Purpose of the Competition

The Faculty of Physics was launched in October 2016, and, by November 2017, HSE had entered the Times Higher Education ranking in physics for the first time, taking its place in the 401-500 cohort..

‘The key strategic task of the Faculty of Physics is to make HSE a globally recognized centre of research in physics,’ explained Mikhail Trunin, Faculty Dean. He notes: ‘To achieve this, we need to develop our academic environment and relevant infrastructure. First of all, we need cutting-edge research laboratories in such rapidly developing areas of condensed matter physics as Quantum Technologies and Novel Functional Materials’.

The new labs will help HSE be closely integrated into the global academic process, while also taking advantage of the faculty’s cooperation with Russian and globalleading research centres. Furthermore, the laboratories will be able to attract additional funding, and the results of their activities will form the basis for start-ups. We expect to encounter mayor demand on the part of companies for such research outcomes. In addition, these labs will serve as cutting edge (first class) experimental learning platforms for HSE students.

What Will The Labs Do?

The laboratories’ areas of research will include new and exciting fields by global standards.

The laboratories’ possible tasks may include:

  • developing quantum nanostructure forming technologies with preset characteristics, including their subsequent characterization;
  • studying a new generation of computer elements – qubit systems on acceptor atoms in monoisotopic silicon and grapheme;
  • developing high-speed detectors capable of tracking physical processes on the surface of crystals and heterostructures in real-time, diffraction-limited optical devices, quantum sensors for ultra-cold atoms, and single molecule detectors.

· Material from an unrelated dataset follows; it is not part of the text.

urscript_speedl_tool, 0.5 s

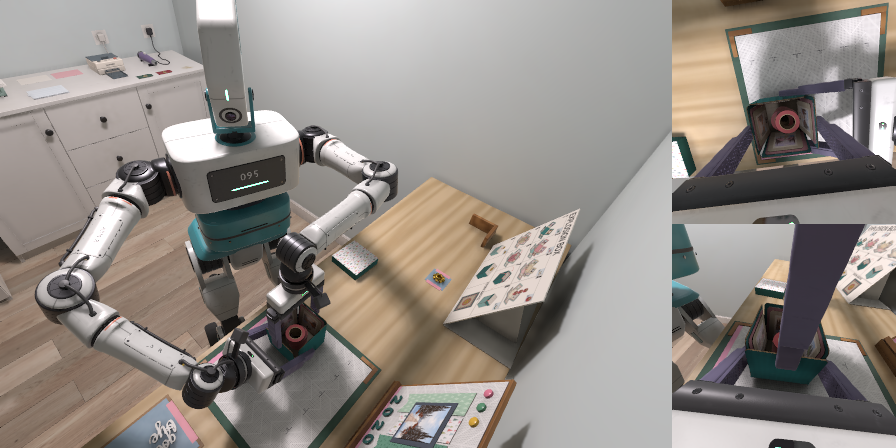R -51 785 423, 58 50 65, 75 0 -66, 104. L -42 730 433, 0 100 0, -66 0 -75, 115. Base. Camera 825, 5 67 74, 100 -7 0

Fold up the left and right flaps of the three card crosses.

HSE plans to allocate up to 480 million roubles for the latest technologies to be used in the labs’ operations, as well as for their delivery and installation. The number of laboratories to be created will depend on the amount of money that the participants can effectively justify in their applications. For instance, the maximum cost for the equipment of one lab cannot exceed 150 million roubles.

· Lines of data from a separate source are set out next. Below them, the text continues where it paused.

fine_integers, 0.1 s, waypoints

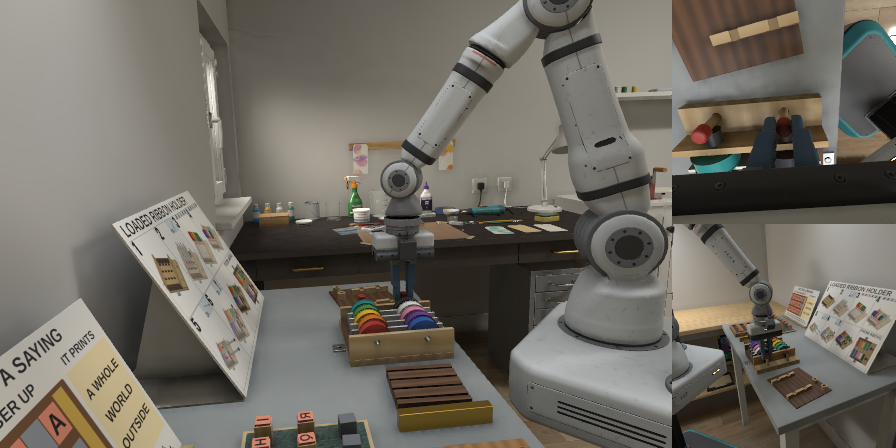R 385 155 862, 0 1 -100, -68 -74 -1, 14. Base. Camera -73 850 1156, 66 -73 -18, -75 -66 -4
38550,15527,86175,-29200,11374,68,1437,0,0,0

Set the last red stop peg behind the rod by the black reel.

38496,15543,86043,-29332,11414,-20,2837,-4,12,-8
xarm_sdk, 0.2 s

For paying wages and other expenses, each laboratory will be able to receive 7 million roubles in 2019, as well as 13 million roubles annually in 2020-2024.

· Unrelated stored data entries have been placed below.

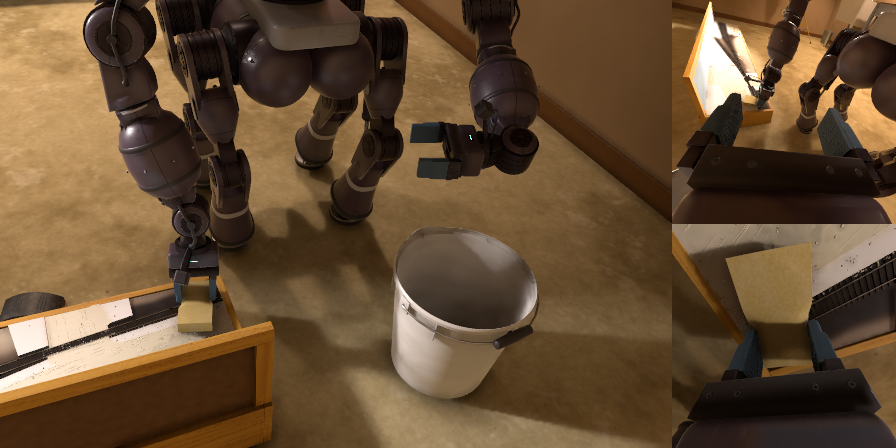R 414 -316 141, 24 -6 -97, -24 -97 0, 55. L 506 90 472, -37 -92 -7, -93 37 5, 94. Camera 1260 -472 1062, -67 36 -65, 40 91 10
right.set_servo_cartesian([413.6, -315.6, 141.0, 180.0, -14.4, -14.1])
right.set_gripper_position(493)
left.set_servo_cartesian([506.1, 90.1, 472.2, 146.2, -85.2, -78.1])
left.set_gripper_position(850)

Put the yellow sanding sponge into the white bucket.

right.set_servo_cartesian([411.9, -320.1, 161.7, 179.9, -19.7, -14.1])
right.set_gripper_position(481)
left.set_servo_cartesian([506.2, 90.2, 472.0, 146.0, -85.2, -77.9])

Key Provisions of the Competition

The competition invites young researchers with experience in Quantum Technologies and Novel Functional Materials who received their PhD (or Candidate of Sciences) degree no more than 15 years ago. Furthermore, the competition will evaluate their publication activities, experience in leading research teams, the relevance of the research to be carried out at the laboratory, the achievability of the forecast results, and the compliance of the requested equipment with the stated objectives.

Applications in English should be submitted by April 1, 2019. After applications are evaluated by independent experts, successful candidates will be invited for interviews (via videoconference, if they are not in Moscow). The competition’s results will be announced no later than May 30, 2019.

‘The labs will focus on innovative fields of contemporary physics,’ said Vladimir Lebedev, Professor at the HSE Faculty of Physics, adding: ‘And they will be headed and overseen by highly qualified researchers, capable of engaging in innovative work. Such people are somewhat hard to find on the global job market, but HSE nonetheless is ready to compete with the world’s leading universities for such professionals.’

The competition’s provisions and application form are available here.

What Comes Next?

The competition’s winners will sign job contracts with HSE as their primary place of employment up until the end of 2024. They will form laboratory teams and develop respective research agendas, procure the equipment and make sure it is used properly, raise funding from external sources, and ensure the laboratories’ integration with HSE’s regular educational processes.

The laboratory teams, which shall include undergraduate and postgraduates, will have an opportunity to publish their papers in respected international academic journals, as well as speak at conferences around the world. In addition, the laboratories will become departments under the Faculty of Physics and be based out of one of HSE’s buildings on Staraya Basmannaya Ulitsa (in the 1940s, the famed academician Pyotr Kapitsa worked here).

Furthermore, every five years, the laboratories will be subject to an international expert evaluation of their operations, as a result of which, a decision on prolonging their funding for the next period shall be made.